Такой же характер носит панорама в американской картине «Вива Вилья» – эпизод боя в городе. Аппарат, поворачиваясь, захватывает улицы одну за другой, описывает полный круг и показывает, что бой кипит повсюду. Можно снять это в ряде монтажных кадров, но тогда это будет ряд пунктов боя, а панорама дает ощущение масштаба сражения, охватившего весь город, дает жизненно убедительное доказательство этого масштаба.
По этому же принципу была сделана панорама в эпизоде вступления немцев в Краснодон в картине «Молодая гвардия».
Уже из приведенных примеров ясны второе и третье принципиальные преимущества панорамы: она убедительно показывает зрителю одновременность действия (ибо монтаж, как уже было сказано, разрушает реальное течение времени) и единство места действия (ибо монтаж разрушает и ощущение реального пространства, вернее, деформирует его).
В одной старой зарубежной кинокартине была показана демонстрация забастовщиков. Применение вертикальной панорамы с поворотом камеры придало зрелищу большую убедительность и силу. Сделано это было так: по улице движется на зрителя толпа рабочих. Камера поначалу стоит низко, и мы видим только передние ряды. Затем камера начинает подниматься вверх, и, по мере того как меняется угол зрения, все большая и большая масса рабочих начинает вливаться в кадр. Когда демонстранты подходят совсем близко к переднему краю кадра, камера вдруг поворачивается, и мы видим скрытый за углом отряд солдат с пулеметами. Это производит исключительно сильное впечатление. Монтажное сопоставление забастовщиков с солдатами, разумеется, не могло бы создать такого эффекта.

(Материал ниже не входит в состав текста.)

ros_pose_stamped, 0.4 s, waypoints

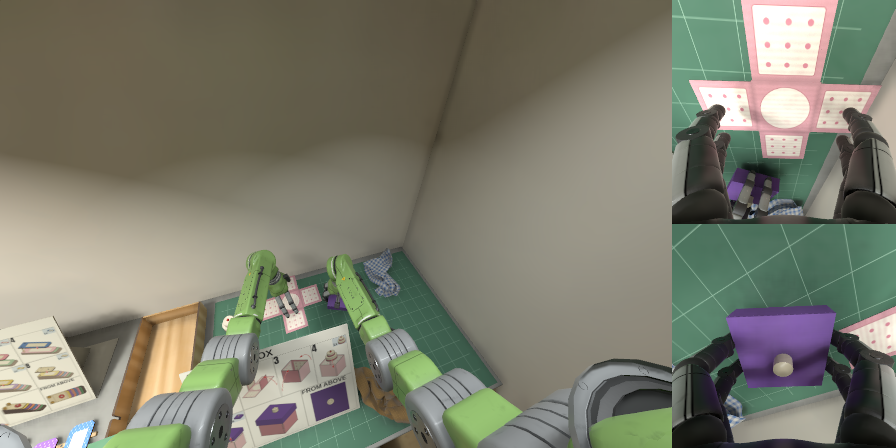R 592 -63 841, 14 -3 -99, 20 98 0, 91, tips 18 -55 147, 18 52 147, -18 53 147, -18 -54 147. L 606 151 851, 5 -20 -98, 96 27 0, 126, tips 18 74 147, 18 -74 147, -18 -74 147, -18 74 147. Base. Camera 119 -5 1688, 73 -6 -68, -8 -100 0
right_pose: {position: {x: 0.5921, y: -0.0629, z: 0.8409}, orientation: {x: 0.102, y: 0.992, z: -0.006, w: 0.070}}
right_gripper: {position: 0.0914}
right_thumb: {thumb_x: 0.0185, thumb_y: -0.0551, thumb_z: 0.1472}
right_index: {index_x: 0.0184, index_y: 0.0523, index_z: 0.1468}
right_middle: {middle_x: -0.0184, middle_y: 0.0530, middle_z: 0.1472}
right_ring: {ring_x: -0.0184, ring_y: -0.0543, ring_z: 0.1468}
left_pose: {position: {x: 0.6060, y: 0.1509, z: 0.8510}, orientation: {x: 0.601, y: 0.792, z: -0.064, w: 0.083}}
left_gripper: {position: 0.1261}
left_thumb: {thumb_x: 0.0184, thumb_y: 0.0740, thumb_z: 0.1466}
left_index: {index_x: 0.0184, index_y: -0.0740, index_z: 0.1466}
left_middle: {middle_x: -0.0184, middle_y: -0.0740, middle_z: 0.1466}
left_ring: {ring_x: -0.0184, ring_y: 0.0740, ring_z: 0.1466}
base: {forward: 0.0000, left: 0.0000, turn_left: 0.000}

В американском фильме «На Западном фронте без перемен» беспрерывной панорамой снята атака американских солдат на немецкие окопы. Аппарат быстро движется вдоль окопа, причем в поле зрения его – бегущие к окопу и падающие солдаты. Иногда на переднем плане мелькает спина стреляющего пулеметчика. На экране возникают все новые и новые фигуры солдат, и они падают и падают, прыгают в окоп, бегут и падают, падают без конца. Если бы эти падения, схватки, смерть, стрельбу снять в ряде отдельных кадров, никогда не получилось бы такого накопления масштаба. Выразительность кадра достигается именно движением: беспрерывно разворачивающаяся смерть. Здесь вся задача заключается в том, чтобы показать одновременность действия и ограниченность его в пространстве: на одном месте, в одну минуту.

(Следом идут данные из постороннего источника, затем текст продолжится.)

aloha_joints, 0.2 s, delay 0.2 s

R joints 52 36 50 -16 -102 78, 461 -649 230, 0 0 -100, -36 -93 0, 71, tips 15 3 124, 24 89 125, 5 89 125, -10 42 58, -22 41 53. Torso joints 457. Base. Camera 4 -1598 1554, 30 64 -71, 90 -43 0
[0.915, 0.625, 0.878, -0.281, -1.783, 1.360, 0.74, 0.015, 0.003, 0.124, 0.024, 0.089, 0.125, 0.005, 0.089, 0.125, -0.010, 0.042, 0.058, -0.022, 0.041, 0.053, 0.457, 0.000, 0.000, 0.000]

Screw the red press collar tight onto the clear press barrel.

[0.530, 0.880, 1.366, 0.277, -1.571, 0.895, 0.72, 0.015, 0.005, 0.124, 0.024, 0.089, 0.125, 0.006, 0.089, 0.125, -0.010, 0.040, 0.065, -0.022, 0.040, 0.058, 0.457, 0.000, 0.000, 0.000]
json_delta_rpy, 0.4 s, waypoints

Панорама, отъездное или наездное движение камеры, если применять эти приемы принципиально, могут привести к глубокому и новому осмыслению зрелища.
В одной картине времен немого кинематографа рассказана история безработного, который бедствует со своей молодой женой. В самом конце картины он все же устраивается на работу и приносит домой первые заработанные деньги. Долго смотрят они на эти бумажки, которые избавят их от голода, и решаются потратить два доллара и пойти в цирк.

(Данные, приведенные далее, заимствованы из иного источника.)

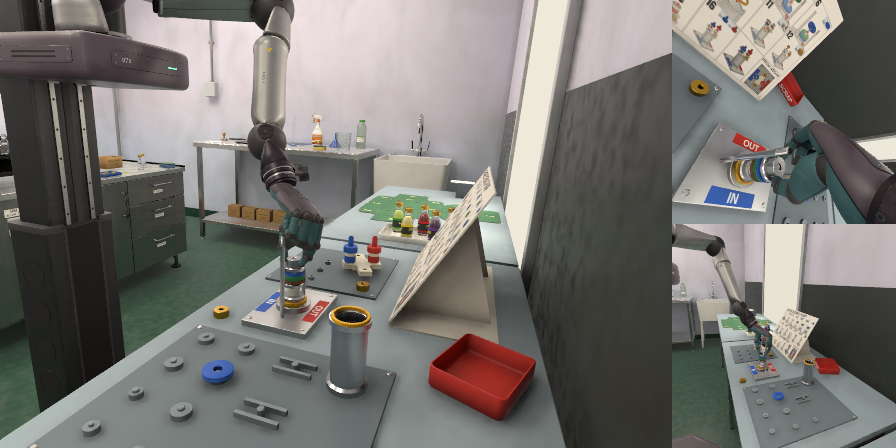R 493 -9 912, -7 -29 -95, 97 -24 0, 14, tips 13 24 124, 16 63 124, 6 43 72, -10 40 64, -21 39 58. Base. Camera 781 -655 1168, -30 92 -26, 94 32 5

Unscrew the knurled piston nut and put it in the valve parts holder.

И вот финал картины: на ковре работает «рыжий», и с ним монтируется крупный план хохочущей пары. Это герой и его жена. Аппарат начинает медленно отъезжать. В кадр входят их соседи справа, слева, сверху, снизу. Вот в кадре смеются десять человек, затем пятнадцать, двадцать. Аппарат продолжает очень медленно отъезжать. Вот уже в кадре смеются сто человек, пятьсот, тысяча… Уже с трудом можно отыскать знакомую пару, потерявшуюся среди людского моря, а аппарат отъезжает все дальше, и зритель начинает понимать, что означает этот отъезд камеры; он означает: таких, как эти двое, – миллионы. Идет затемнение и надпись: «Конец».
Фильм повествует о судьбе двух людей, но отъездная панорама придает ему острое социальное звучание. Это глубоко по мысли. Это волнует. Это подводит итог всему зрелищу. И в данном случае отъездное движение камеры нельзя заменить ничем.
Но возьмем теперь несколько строк из «Медного Всадника» Пушкина. Попробуем вчитаться и вдуматься в них, попробуем мысленно представить себе эти строки на экране.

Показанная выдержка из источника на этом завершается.